Establishes Important Notice and Safety Restrictions on the Use of the Devices

 

TRENTON – Legislation sponsored by Senator Nilsa Cruz-Perez establishing new policies to regulate the use of payment assurance devices by motor vehicle dealers and lenders is now law.

The law, S-2046, defines a “payment assurance device” as a device installed on a motor vehicle with global positioning system (GPS) capability allowing for the remote enabling or disabling of the motor vehicle, and which is installed pursuant to a consumer’s financing agreement or lease agreement.

“A payment assurance device is a powerful and unique tool in the auto loan industry and we have to make sure it is not being abused,” said Senator Cruz Perez. “While it is certainly the borrower’s responsibility to provide timely repayment of their loan, we must also ensure their safety is protected in the event they fall behind in their payments. This new law establishes important notice requirements and safety restrictions that will do that.”

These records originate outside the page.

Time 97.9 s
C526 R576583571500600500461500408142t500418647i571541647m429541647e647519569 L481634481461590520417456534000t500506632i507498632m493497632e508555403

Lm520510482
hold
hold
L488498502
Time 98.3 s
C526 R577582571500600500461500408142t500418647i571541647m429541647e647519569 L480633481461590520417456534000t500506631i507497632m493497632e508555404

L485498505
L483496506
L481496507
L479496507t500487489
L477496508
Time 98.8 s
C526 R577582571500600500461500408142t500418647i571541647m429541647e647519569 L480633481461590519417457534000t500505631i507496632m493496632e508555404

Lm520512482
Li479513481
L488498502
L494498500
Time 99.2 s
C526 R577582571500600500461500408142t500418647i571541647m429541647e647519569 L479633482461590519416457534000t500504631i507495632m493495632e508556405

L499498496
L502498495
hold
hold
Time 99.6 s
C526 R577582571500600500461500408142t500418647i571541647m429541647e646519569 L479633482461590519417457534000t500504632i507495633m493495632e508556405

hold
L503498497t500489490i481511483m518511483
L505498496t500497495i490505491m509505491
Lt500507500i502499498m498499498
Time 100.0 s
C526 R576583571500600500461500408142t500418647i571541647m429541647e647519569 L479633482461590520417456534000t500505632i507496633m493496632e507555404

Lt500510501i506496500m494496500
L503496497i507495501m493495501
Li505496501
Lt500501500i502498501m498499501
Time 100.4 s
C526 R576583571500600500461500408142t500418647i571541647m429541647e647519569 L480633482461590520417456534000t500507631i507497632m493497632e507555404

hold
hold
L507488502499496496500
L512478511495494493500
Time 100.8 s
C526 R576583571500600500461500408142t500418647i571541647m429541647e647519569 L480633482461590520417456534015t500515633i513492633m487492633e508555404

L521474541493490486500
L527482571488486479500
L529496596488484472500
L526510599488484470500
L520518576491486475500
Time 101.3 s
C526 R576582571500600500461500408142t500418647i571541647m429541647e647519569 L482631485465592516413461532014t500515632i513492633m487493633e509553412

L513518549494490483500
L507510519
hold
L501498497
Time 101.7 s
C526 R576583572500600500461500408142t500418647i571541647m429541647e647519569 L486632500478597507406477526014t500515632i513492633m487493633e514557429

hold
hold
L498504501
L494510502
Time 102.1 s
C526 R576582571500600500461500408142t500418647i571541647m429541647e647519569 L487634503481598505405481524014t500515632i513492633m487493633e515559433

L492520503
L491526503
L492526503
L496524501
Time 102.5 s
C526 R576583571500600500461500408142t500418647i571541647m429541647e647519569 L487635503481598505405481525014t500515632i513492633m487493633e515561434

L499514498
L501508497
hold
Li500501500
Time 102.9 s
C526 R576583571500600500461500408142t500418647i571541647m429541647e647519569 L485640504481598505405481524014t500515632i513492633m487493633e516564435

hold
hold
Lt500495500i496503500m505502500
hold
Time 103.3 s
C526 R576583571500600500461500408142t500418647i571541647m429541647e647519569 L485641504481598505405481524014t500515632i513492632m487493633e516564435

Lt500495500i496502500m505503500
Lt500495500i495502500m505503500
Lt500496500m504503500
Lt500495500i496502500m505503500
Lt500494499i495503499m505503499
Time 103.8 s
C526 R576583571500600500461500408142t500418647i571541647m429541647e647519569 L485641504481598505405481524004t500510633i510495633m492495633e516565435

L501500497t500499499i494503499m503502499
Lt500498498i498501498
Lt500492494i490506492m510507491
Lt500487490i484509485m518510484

The law will authorize a creditor to install, or have installed, payment assurance devices only if certain criteria is met including written disclosure of the installation and certain notifications are provided to the consumer either before or at the time the vehicle is purchased or leased. Presently, borrowers are not necessarily informed that the device has been installed in their vehicle, and there is no requirement that a borrower be notified prior to the disabling of their vehicle.

Other provisions under the law will require the consumer not be billed or charged a fee for the installation of the device.  The consumer would have to be provided a warning no less than 72 hours before the vehicle is disabled remotely, and the warning must be transmitted through at least two modes of communication.  Moreover, the creditor, or an agent, could not remotely disable the vehicle while it is being operated.

There have been reports that borrowers have had their vehicles disabled because they were one day late on a payment. Some borrowers have even indicated that their vehicles have been disabled while they were driving.

A violation of the law by a creditor would be an unlawful practice under the Consumer Fraud Act, which would be punishable by a monetary penalty of not more than $10,000 for a first offense and not more than $20,000 for any subsequent offense.

S-2046 cleared the full Senate 26-10 and cleared the Assembly 53-21. The law will take effect on the first day of the fourth month following enactment.